AI Trained to Differentiate Wine Origins Aims to Combat Fraud.
Professor Alexandre Pouget at the University of Geneva (Switzerland), a member of the research team, stated that fraud concerning the origin of wines has long been a significant issue in the wine industry. Wines produced in remote areas are often labeled with names from renowned wine regions to artificially inflate prices.
AI can be used to trace the origin of wine – (Photo: EPA).
According to the journal Communications Chemistry, fraudulent wine practices, often referred to as “hanging a goat’s head to sell dog meat,” cost Europe approximately 3 billion euros annually. Earlier this year, a case involving “falsified” wine was brought to court, highlighting around 5 million bottles of wine produced in Spain but labeled as Bordeaux (France).
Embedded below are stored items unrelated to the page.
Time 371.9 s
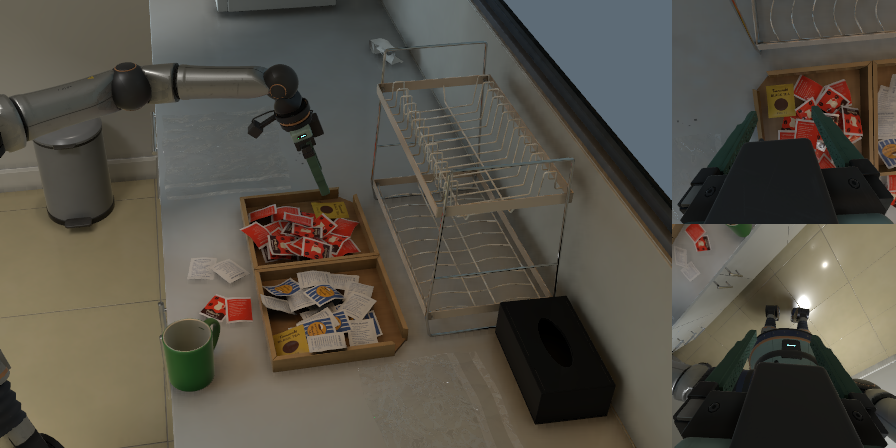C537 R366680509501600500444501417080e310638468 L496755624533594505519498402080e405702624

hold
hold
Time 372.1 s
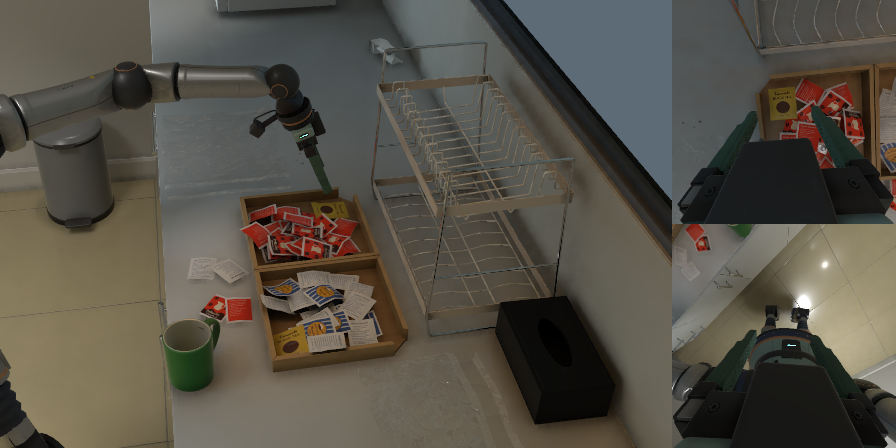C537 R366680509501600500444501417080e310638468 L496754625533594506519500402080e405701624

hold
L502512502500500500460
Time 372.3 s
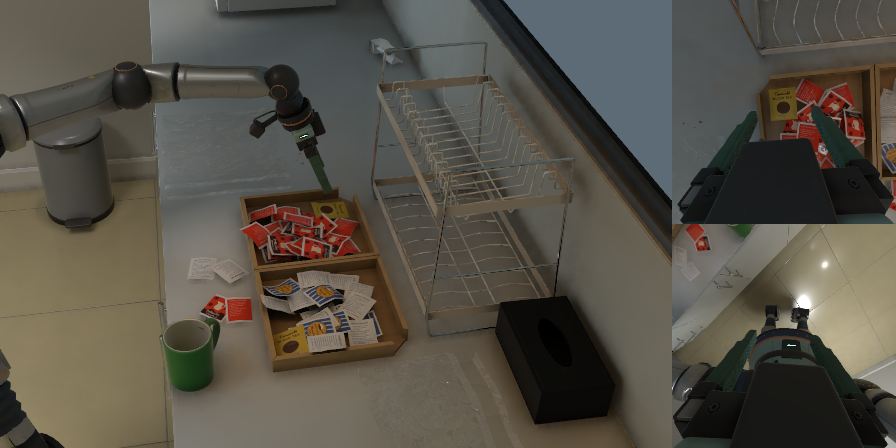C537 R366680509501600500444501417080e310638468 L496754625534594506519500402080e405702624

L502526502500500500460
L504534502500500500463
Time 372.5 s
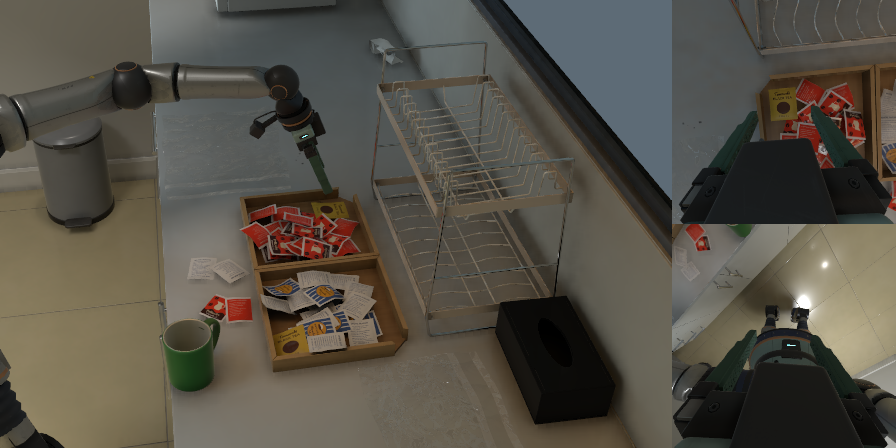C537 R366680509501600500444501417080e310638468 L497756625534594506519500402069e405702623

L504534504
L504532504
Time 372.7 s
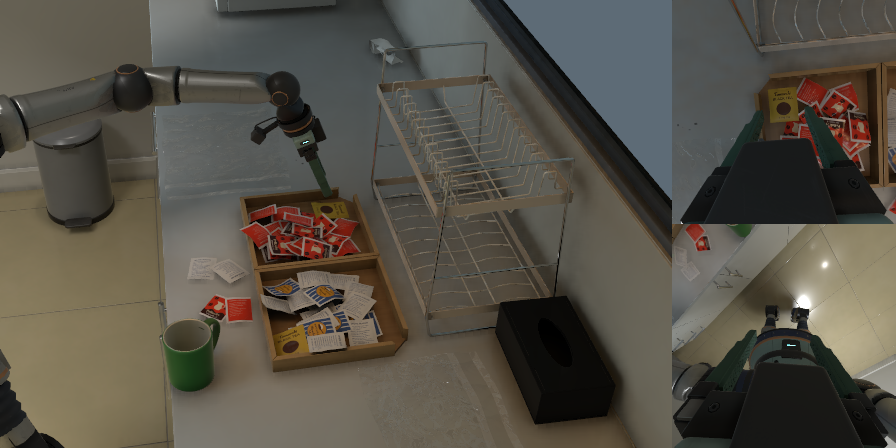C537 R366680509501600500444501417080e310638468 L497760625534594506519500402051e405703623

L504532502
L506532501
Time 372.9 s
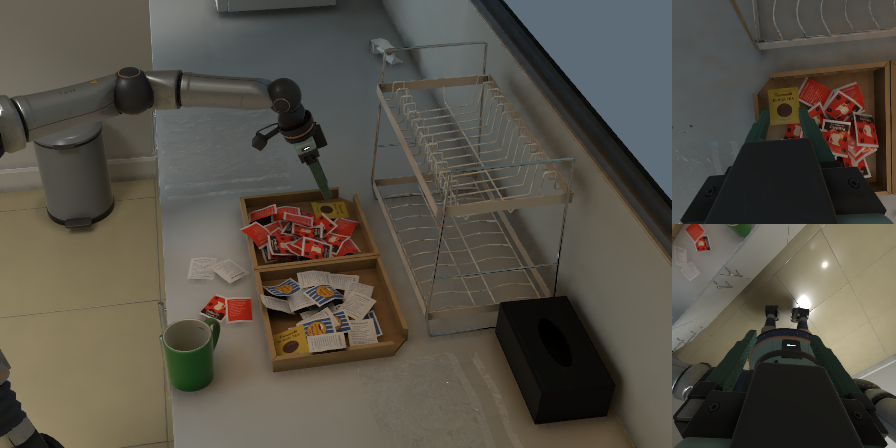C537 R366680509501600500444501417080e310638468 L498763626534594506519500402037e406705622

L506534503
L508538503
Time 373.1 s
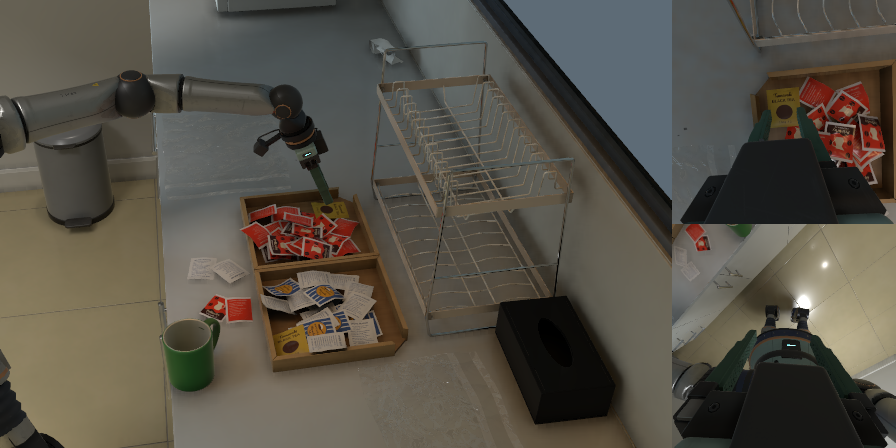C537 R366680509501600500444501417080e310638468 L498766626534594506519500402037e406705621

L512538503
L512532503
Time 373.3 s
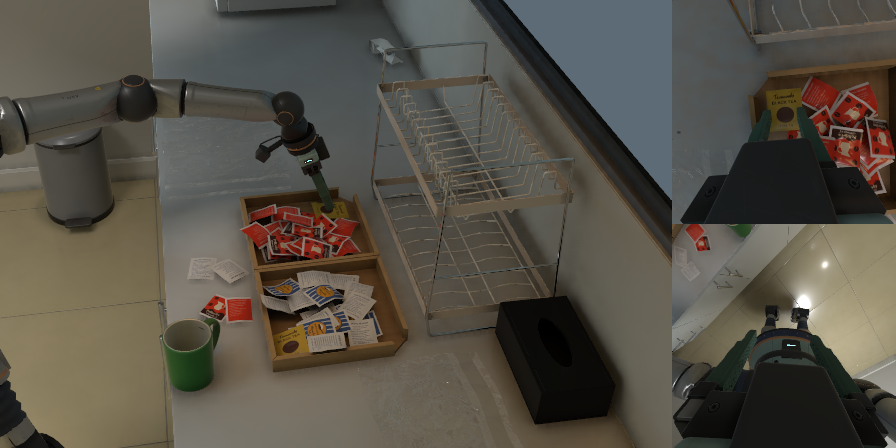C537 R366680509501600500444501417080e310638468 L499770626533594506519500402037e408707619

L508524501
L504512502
The research team led by Professor Alexandre Pouget recently announced a solution to transform AI into a “professional wine-tasting” expert, capable of identifying counterfeit wine bottles.
The team employed chromatography methods to analyze 80 types of wine produced over 12 years from 7 different regions in Bordeaux.
Instead of isolating and identifying the compounds that make up the wine blend, scientists trained the AI algorithm based on all the chemicals detected in the wine to find identifying markers.
AI returns results in a grid format, grouping wines with similar characteristics together. From there, AI classifies the wines according to their respective production regions based on differences in compound concentrations.
The results are provided almost in real-time, saving significant time compared to traditional laboratory analysis of wine samples.
The research team noted that this technology could evolve into applications for customers to trace the origins of wine and avoid fraud.
Additionally, Professor Alexandre Pouget hopes that in the future, the team can enhance analytical functionality through algorithms. For example, AI could be used to determine the blending levels of component substances in a wine.